More than 2,000 years after their creation, these stunning frescoes have finally been restored to their original glory. As the Archaeological Park of Pompeii, an autonomous Italian cultural body established to preserve and promote public usage of the razed Roman city, announced this week, experts used a laser to clean the paintings before carefully retouching their faded details. The “highly complex operation” also took steps to protect the artworks from rainwater and other potential threats, according to a statement.
Likely owned by magistrate Lucius Ceius Secundus, the House of the Ceii was first excavated between 1913 and 1914. Per Valentina Di Donato and Amy Woodyatt of CNN, the ancient domus, or single-family home, is one of the few surviving Pompeiian dwellings dated to the late Samnite period, during the second century B.C.
The uncovered frescoes, which may have been painted on the walls surrounding the house’s garden in order to create an illusion of increasing size, have deteriorated over the decades due to a lack of proper maintenance and poor restoration practices, the statement notes.

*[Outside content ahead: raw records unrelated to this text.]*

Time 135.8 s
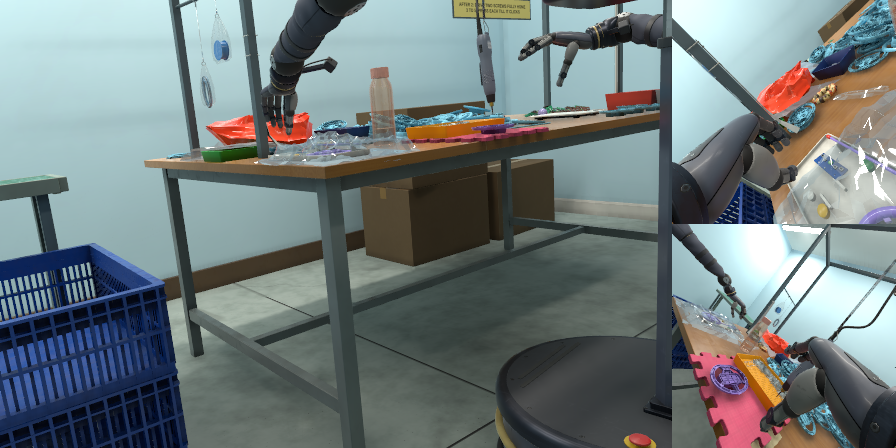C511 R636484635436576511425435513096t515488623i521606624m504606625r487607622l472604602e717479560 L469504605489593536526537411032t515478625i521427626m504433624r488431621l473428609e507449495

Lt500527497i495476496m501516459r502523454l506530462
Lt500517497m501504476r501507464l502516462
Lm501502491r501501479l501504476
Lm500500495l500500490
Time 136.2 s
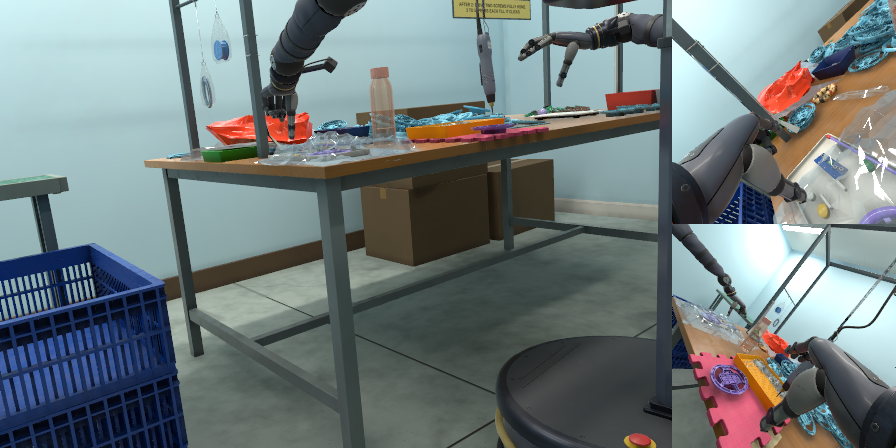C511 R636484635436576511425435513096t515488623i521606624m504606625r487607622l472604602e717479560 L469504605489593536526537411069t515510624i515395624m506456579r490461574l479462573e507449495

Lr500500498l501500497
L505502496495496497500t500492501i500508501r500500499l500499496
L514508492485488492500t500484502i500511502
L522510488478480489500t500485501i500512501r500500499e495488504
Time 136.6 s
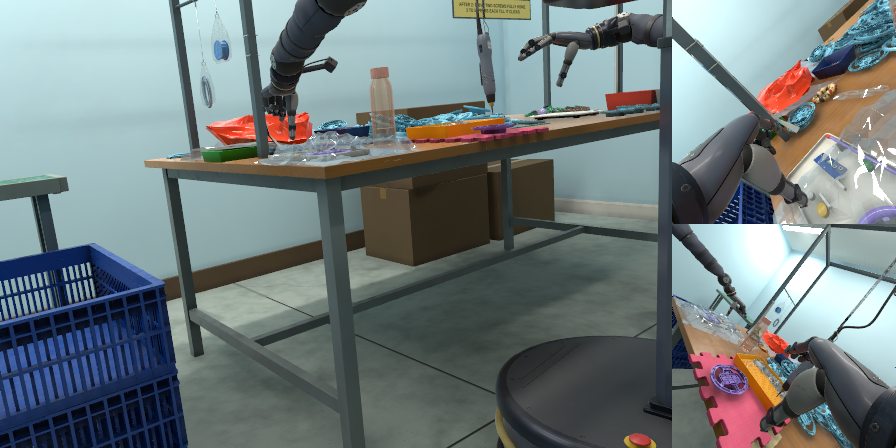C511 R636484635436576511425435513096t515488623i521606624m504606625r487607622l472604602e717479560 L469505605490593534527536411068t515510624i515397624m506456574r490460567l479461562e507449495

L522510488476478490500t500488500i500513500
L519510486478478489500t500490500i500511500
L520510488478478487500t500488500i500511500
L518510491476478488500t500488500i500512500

Despite this damage, wrote Julia Fiore for Artsy in 2018, Pompeii’s frescoes are actually better preserved than most: When Mount Vesuvius erupted in 79 A.D., burying the city in volcanic ash, it inadvertently shielded the light-sensitive artworks from the elements for centuries.
“What makes [the House of Ceii] fresco so special is that it is complete—something which is rare for such a large fresco at Pompeii,” Massimo Osanna, interim director of the park, tells Tom Kington of the London Times.
The newly restored central artwork highlights predator-prey conflicts in the natural world, including the aforementioned animals, as well as a lion hunting a bull, reports the Times. On the side walls of the garden, landscapes featuring Indigenous Africans and Nile Delta creatures suggest that the magistrate was interested in Egyptian culture.
“In this case,” Osanna tells CNN, “in all probability, the exotic and religious theme of the paintings testified to a link and a specific interest that the owner of the domus had for the Egyptian world and for the cult of Isis, present in Pompeii in the last years of the city's life due to a very influential college in the city.”
The Romans took control of Pompeii, which had previously been an allied but independent city, during the Social War (91–88 B.C.). The seaside settlement served as a successful port and resort destination for affluent Romans but was devastated by an earthquake in 62 A.D. Residents were still in the process of rebuilding when Vesuvius erupted 17 years later; Pompeii only reemerged in the 18th century, when archaeologists first began exploring its well-preserved ruins.
Since the Great Pompeii Project, an ongoing conservation initiative funded largely by the European Union, launched in 2012, researchers have uncovered a stunning array of ancient treasures. Among other finds, the list includes a fresco of a bloody gladiator fight, a well-preserved horse still in its harness, and a snack bar that served snails and fish.